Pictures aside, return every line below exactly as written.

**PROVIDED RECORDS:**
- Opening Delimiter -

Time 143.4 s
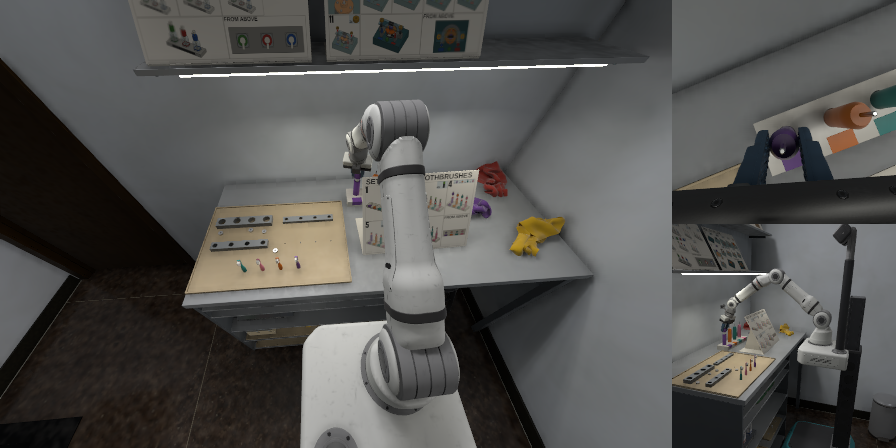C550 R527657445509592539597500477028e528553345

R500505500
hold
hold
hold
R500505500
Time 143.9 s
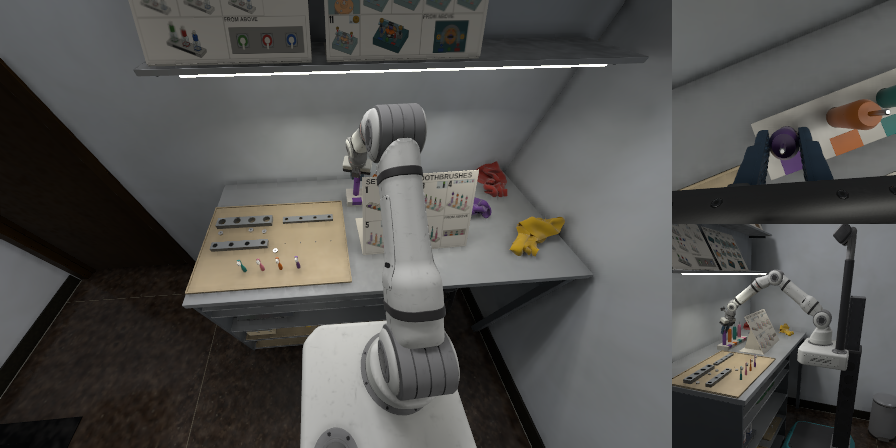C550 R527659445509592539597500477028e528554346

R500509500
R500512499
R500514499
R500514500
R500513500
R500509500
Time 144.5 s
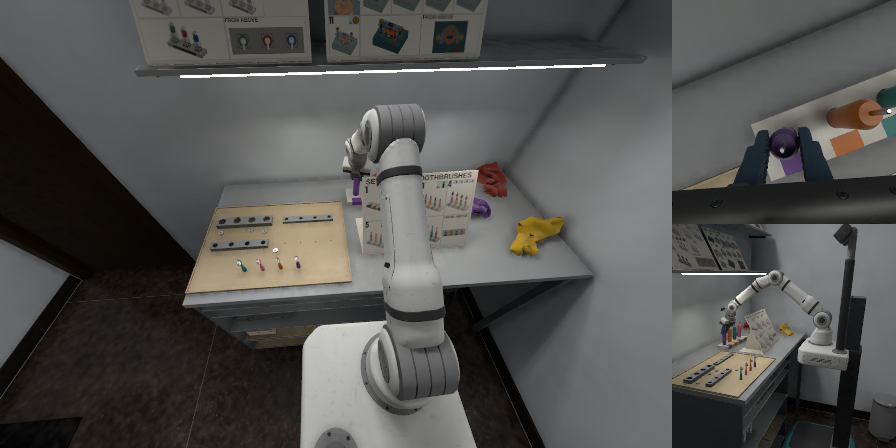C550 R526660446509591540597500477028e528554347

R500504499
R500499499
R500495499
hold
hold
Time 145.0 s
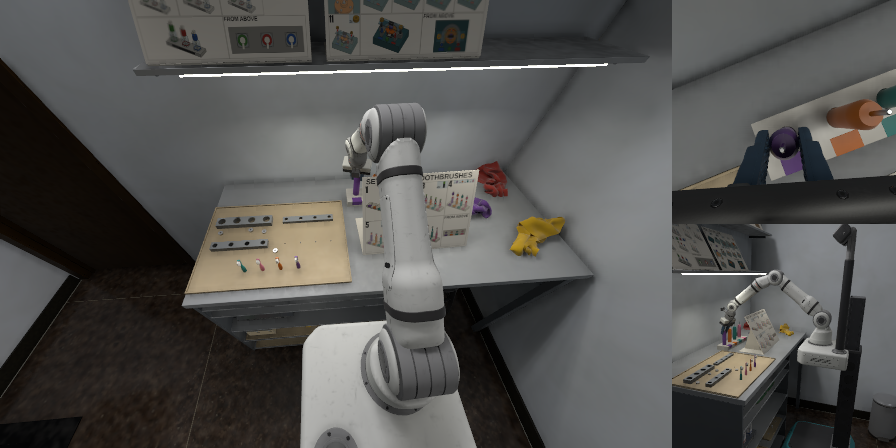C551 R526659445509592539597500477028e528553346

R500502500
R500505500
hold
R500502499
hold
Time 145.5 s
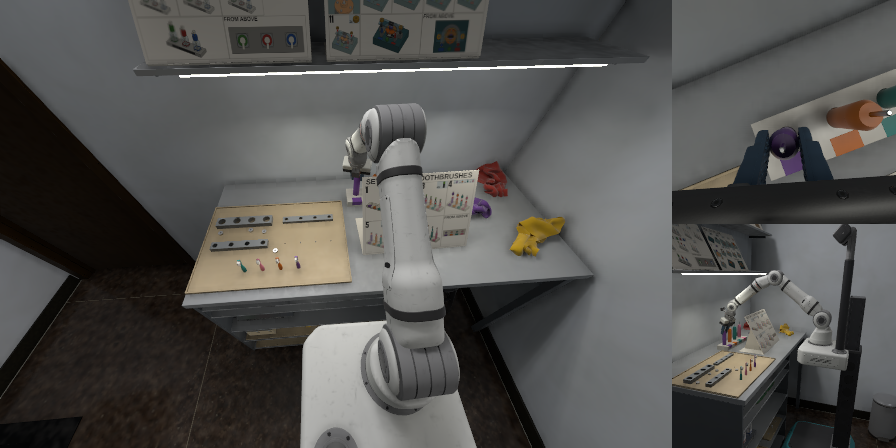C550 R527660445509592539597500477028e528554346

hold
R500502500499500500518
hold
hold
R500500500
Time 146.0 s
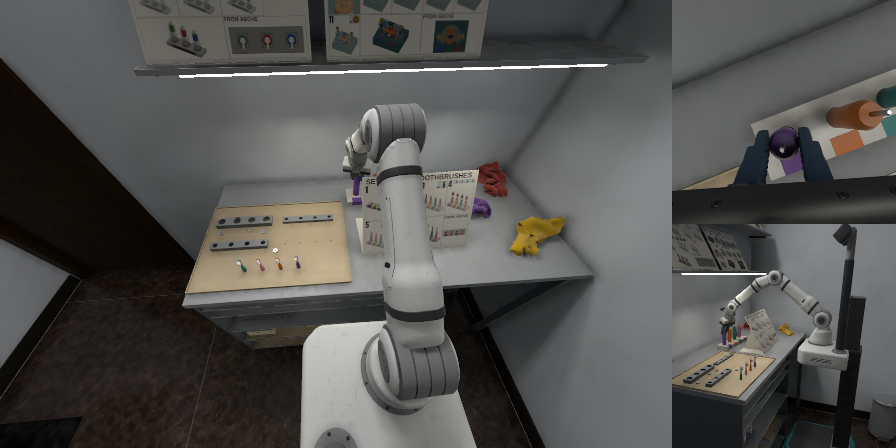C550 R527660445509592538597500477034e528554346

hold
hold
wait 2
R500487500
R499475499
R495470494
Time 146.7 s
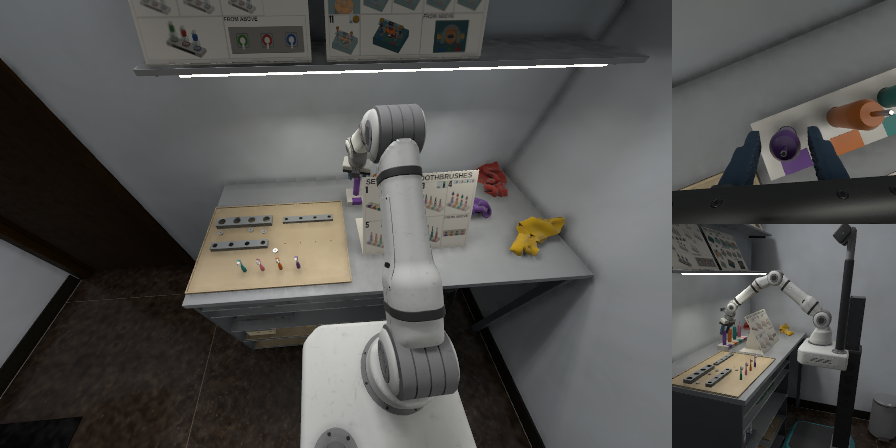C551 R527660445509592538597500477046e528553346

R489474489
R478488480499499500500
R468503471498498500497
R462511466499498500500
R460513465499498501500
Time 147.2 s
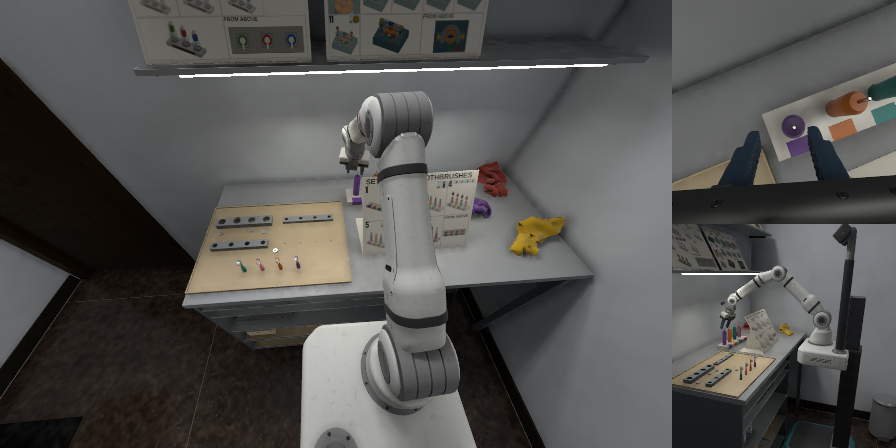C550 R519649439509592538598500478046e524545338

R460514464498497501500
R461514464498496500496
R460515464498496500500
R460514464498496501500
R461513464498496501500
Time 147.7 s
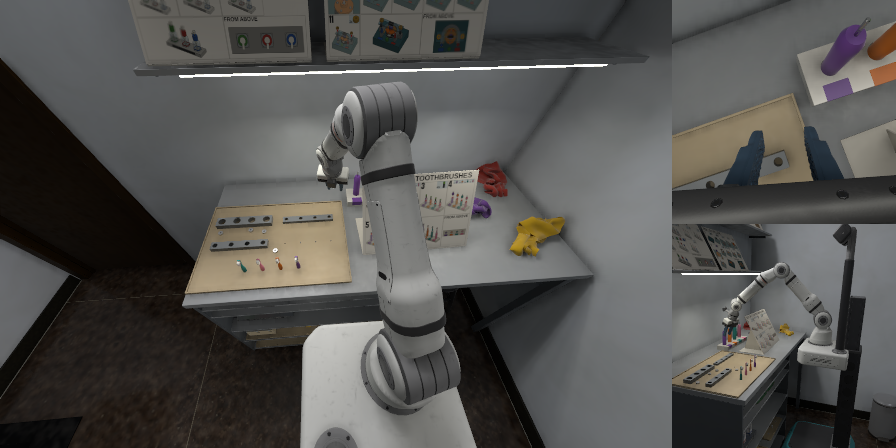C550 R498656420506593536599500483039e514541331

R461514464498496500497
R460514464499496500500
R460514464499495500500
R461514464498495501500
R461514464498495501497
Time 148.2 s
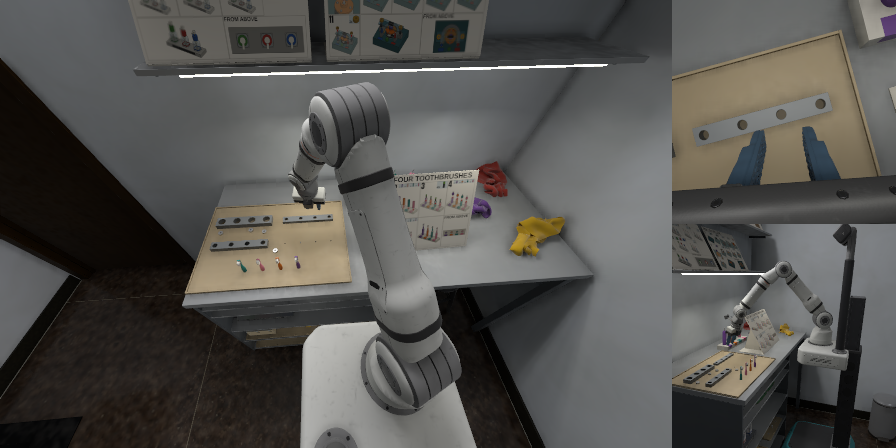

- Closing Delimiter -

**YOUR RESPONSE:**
Time 143.4 s
C550 R527657445509592539597500477028e528553345

R500505500
hold
hold
hold
R500505500
Time 143.9 s
C550 R527659445509592539597500477028e528554346

R500509500
R500512499
R500514499
R500514500
R500513500
R500509500
Time 144.5 s
C550 R526660446509591540597500477028e528554347

R500504499
R500499499
R500495499
hold
hold
Time 145.0 s
C551 R526659445509592539597500477028e528553346

R500502500
R500505500
hold
R500502499
hold
Time 145.5 s
C550 R527660445509592539597500477028e528554346

hold
R500502500499500500518
hold
hold
R500500500
Time 146.0 s
C550 R527660445509592538597500477034e528554346

hold
hold
wait 2
R500487500
R499475499
R495470494
Time 146.7 s
C551 R527660445509592538597500477046e528553346

R489474489
R478488480499499500500
R468503471498498500497
R462511466499498500500
R460513465499498501500
Time 147.2 s
C550 R519649439509592538598500478046e524545338

R460514464498497501500
R461514464498496500496
R460515464498496500500
R460514464498496501500
R461513464498496501500
Time 147.7 s
C550 R498656420506593536599500483039e514541331

R461514464498496500497
R460514464499496500500
R460514464499495500500
R461514464498495501500
R461514464498495501497
Time 148.2 s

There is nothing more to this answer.